There is a great existing blog that describes how to create a simple docker, so I won’t repeat that here.  Below you can see my docker definition.

# Use an official Python 3.6 image as a parent image
FROM python:3.6.4-slim-stretch

# Install python libraries
RUN pip install pandas​
RUN pip install tornado==5.0.2

# Add vflow user and vflow group to prevent error 
# container has runAsNonRoot and image will run as root
RUN groupadd -g 1972 vflow && useradd -g 1972 -u 1972 -m vflow
USER 1972:1972
WORKDIR /home/vflow
ENV HOME=/home/vflow

Lets take the pipeline that we previously developed but now we will switch the JavaScript for Python.

Placing the Python3Operator on the canvas, shows no inputs and no outputs, for most pipelines you would want to modify this.  The above JavaScript operator has an input called input(message) and an output called output(message), we would need something similar for Python.

I found acquiring the data into Python as a blob to be the easiest, as I had experienced character encoding issues, using the blob data type avoided this issue.  The HTTP Client provides a blob output, which we will connect to.

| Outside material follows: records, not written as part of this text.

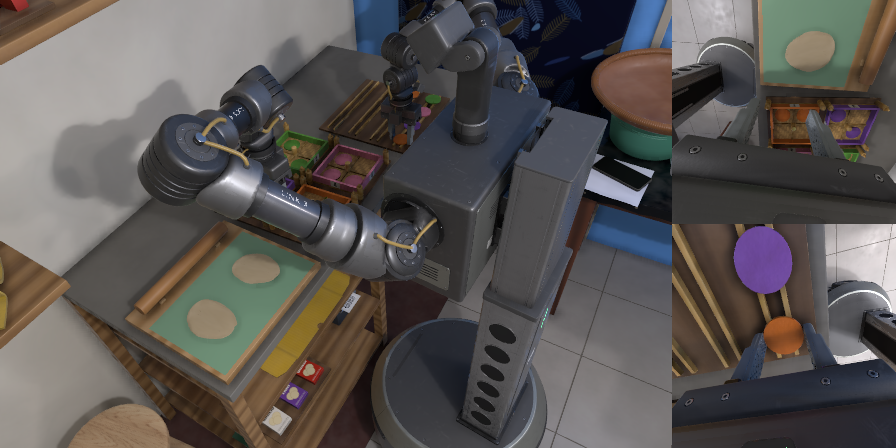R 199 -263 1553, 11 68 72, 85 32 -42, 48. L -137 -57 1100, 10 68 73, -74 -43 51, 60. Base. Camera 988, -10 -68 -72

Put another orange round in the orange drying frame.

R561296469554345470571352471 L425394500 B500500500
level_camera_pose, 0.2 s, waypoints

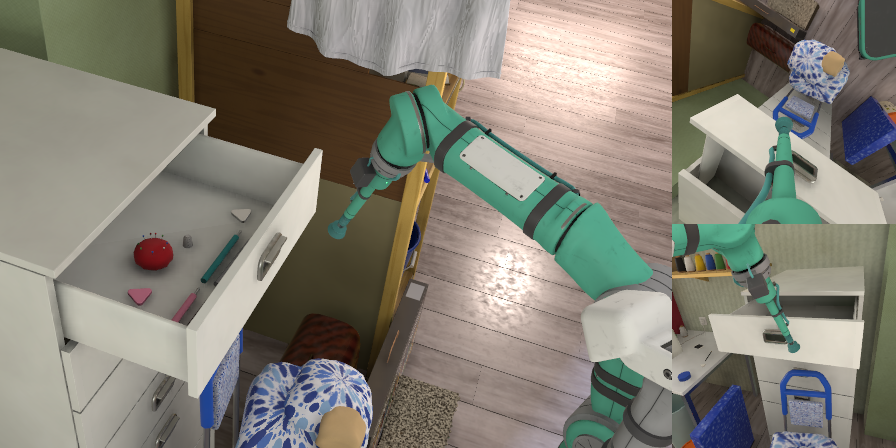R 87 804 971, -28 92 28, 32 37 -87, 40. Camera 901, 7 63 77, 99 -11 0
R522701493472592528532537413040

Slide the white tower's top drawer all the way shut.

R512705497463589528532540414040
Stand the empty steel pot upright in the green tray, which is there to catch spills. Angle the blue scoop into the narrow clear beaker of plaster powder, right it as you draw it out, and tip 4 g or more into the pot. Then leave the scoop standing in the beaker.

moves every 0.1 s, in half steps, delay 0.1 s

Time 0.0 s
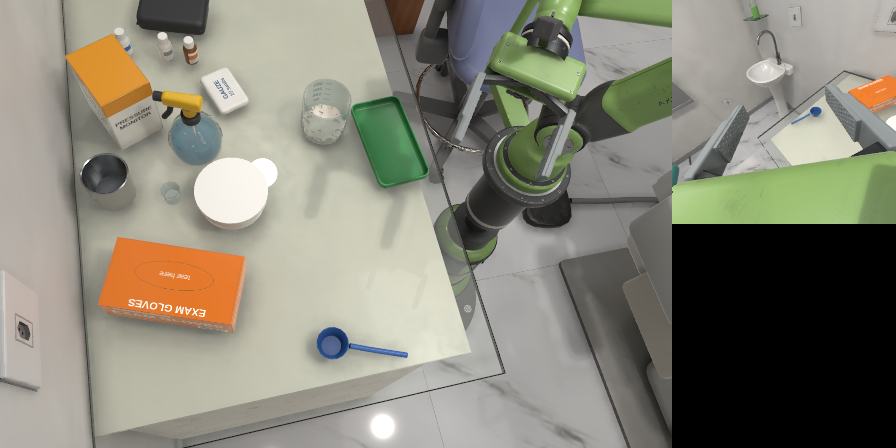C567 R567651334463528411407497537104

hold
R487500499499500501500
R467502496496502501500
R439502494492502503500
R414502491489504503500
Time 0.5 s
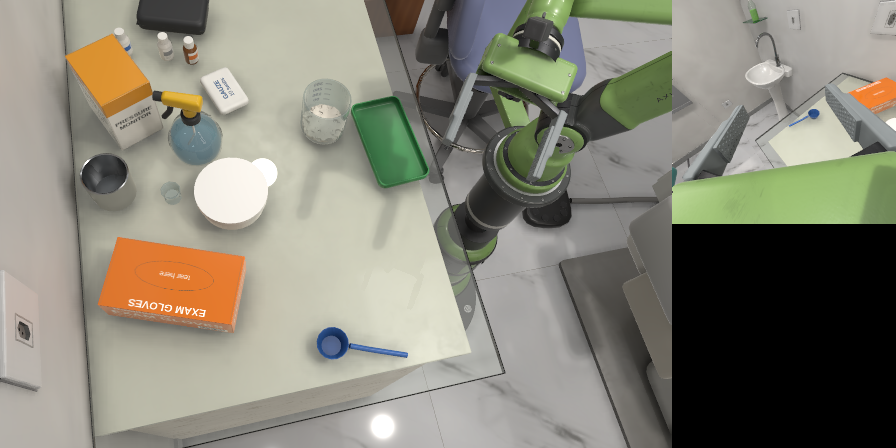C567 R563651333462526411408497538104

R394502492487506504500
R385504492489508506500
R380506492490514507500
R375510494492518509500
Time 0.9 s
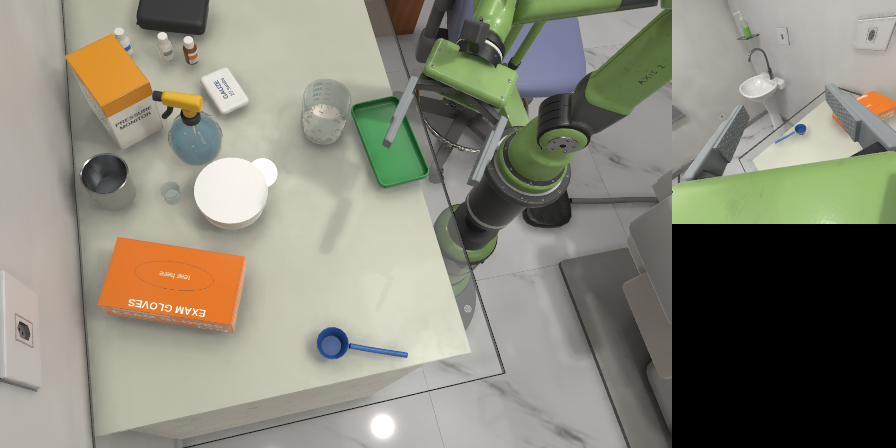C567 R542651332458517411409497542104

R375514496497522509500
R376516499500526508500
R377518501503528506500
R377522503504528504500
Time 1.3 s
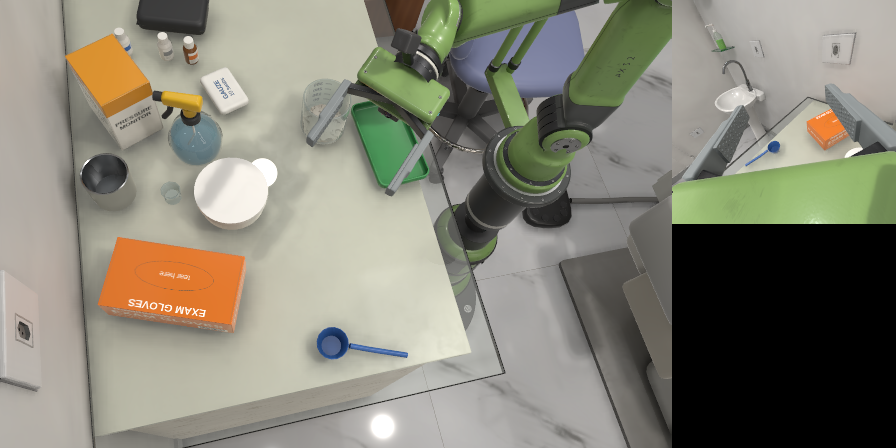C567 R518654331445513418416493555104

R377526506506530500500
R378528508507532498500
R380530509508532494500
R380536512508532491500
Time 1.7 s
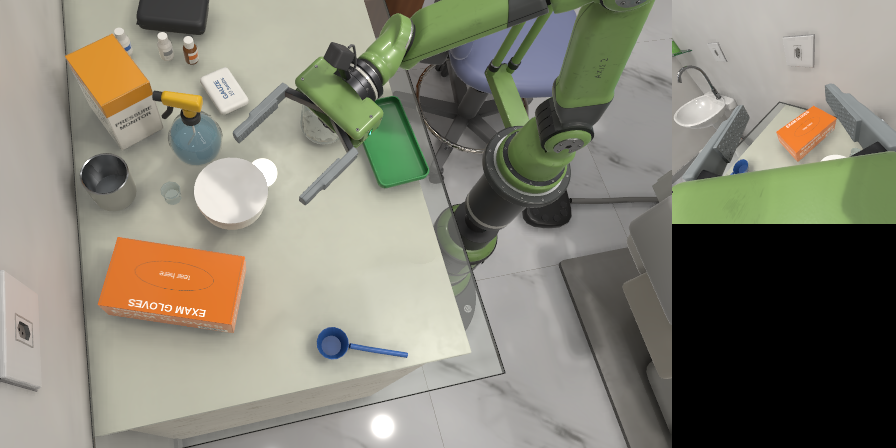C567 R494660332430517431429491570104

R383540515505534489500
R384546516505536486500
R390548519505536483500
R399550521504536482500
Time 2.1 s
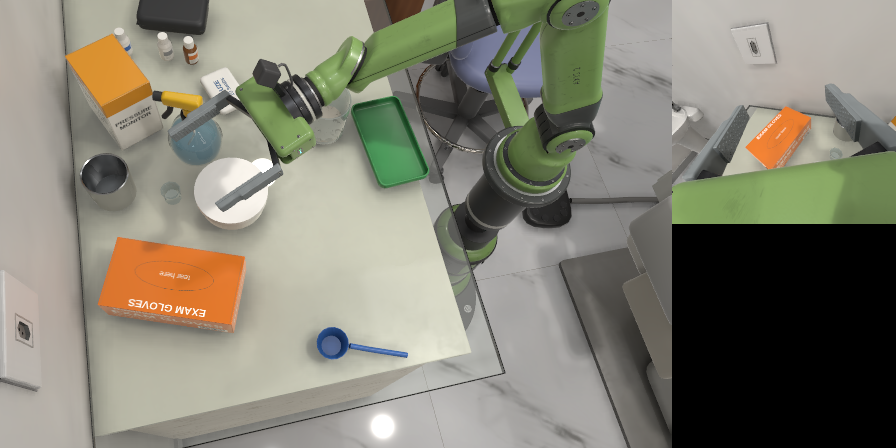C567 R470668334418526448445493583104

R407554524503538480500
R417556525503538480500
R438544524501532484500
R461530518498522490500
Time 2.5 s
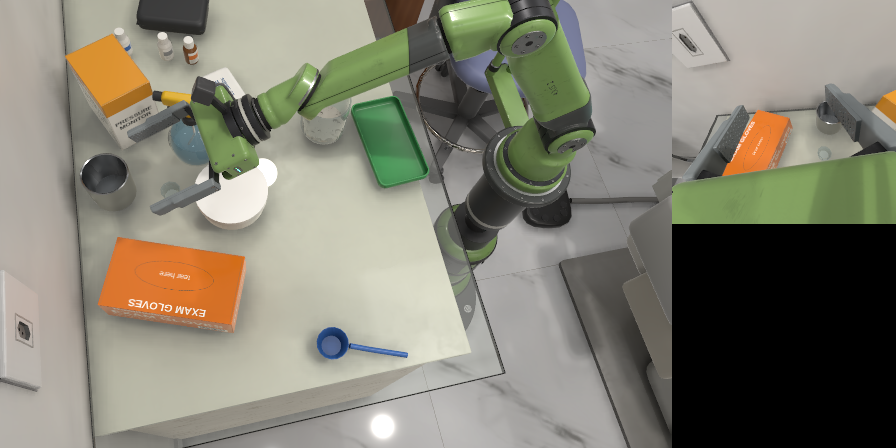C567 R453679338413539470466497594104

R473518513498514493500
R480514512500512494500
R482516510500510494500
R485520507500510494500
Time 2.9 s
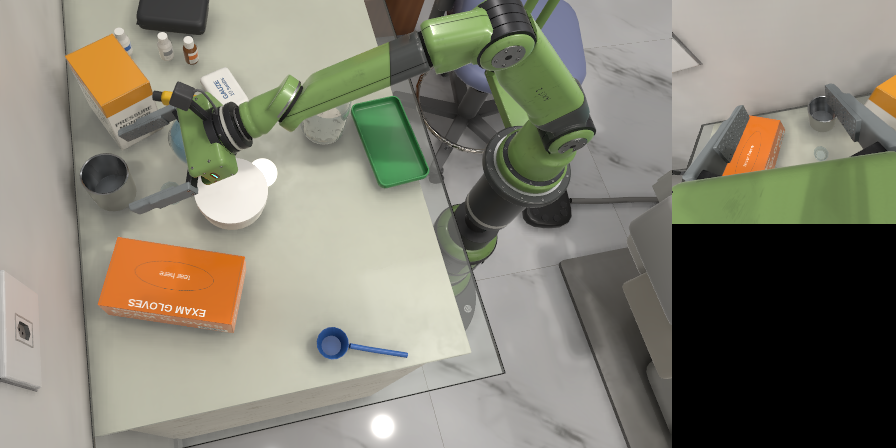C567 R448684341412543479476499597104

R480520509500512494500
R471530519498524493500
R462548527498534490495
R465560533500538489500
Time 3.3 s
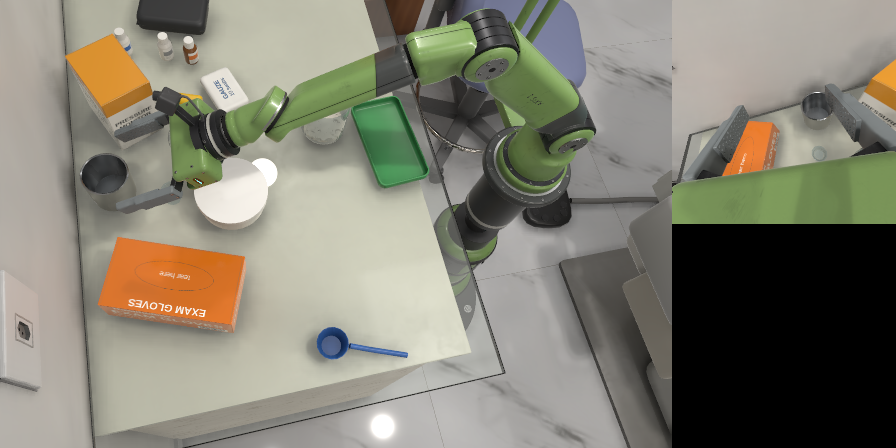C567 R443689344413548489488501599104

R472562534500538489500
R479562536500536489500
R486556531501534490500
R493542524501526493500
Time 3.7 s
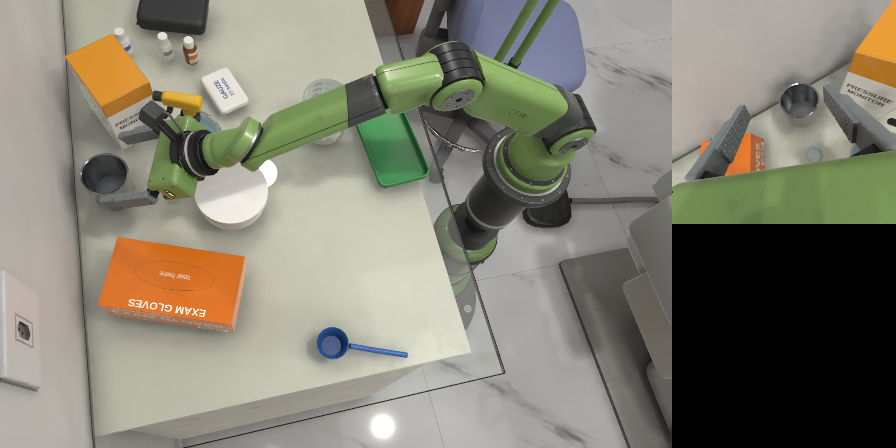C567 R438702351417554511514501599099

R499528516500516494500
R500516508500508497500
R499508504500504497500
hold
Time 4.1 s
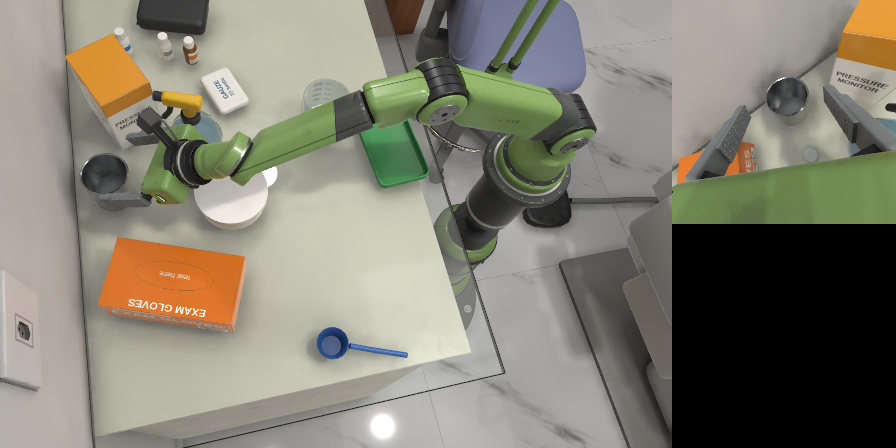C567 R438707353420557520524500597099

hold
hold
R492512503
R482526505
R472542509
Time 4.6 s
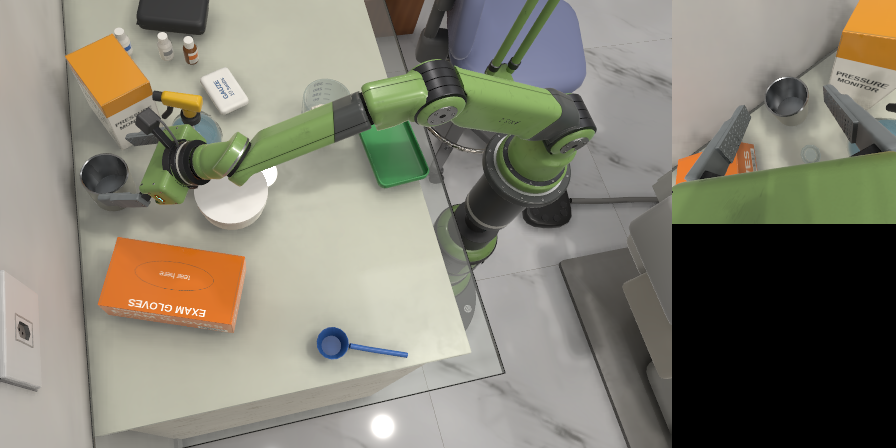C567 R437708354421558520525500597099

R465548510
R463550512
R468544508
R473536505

We want the output of the python operator to be a message so that we can stop the pipeline running as before.

Now we have a Python operator with our input and output defined

Here’s the Python3 code that I used within the operator, the code is equivalent to the JavaScript example I shared previously

import pandas as pd
from io import BytesIO

def on_input(data):
    # Acquire Data as Bytes
    dataio = BytesIO(data)
    # Load data into Pandas Data Frame, skipping 5 rows
    df = pd.read_table(dataio, sep=',',skiprows=5, encoding='latin1', names=['ER_DATE','EXCHANGE_RATE'])
    # Replace the "-" characters with Null
    df['EXCHANGE_RATE'].replace('-', None, inplace=True)
    df = df.to_csv(index=False,header=False)
    
    # Create a DH Message - Data Hub api.Message
    attr = dict()
    attr["message.commit.token"] = "stop-token"
    messageout = api.Message(body=df, attributes=attr)
    api.send("outmsg", messageout)

api.set_port_callback("input", on_input)

The easiest way I found to specify that my Python3Operator should use the pandas docker image,  was to use the “Group” feature.  We can then tag the group with the same tags as my docker to link them both together.  Just right click on the python operator and choose Group. Now we can see the tags.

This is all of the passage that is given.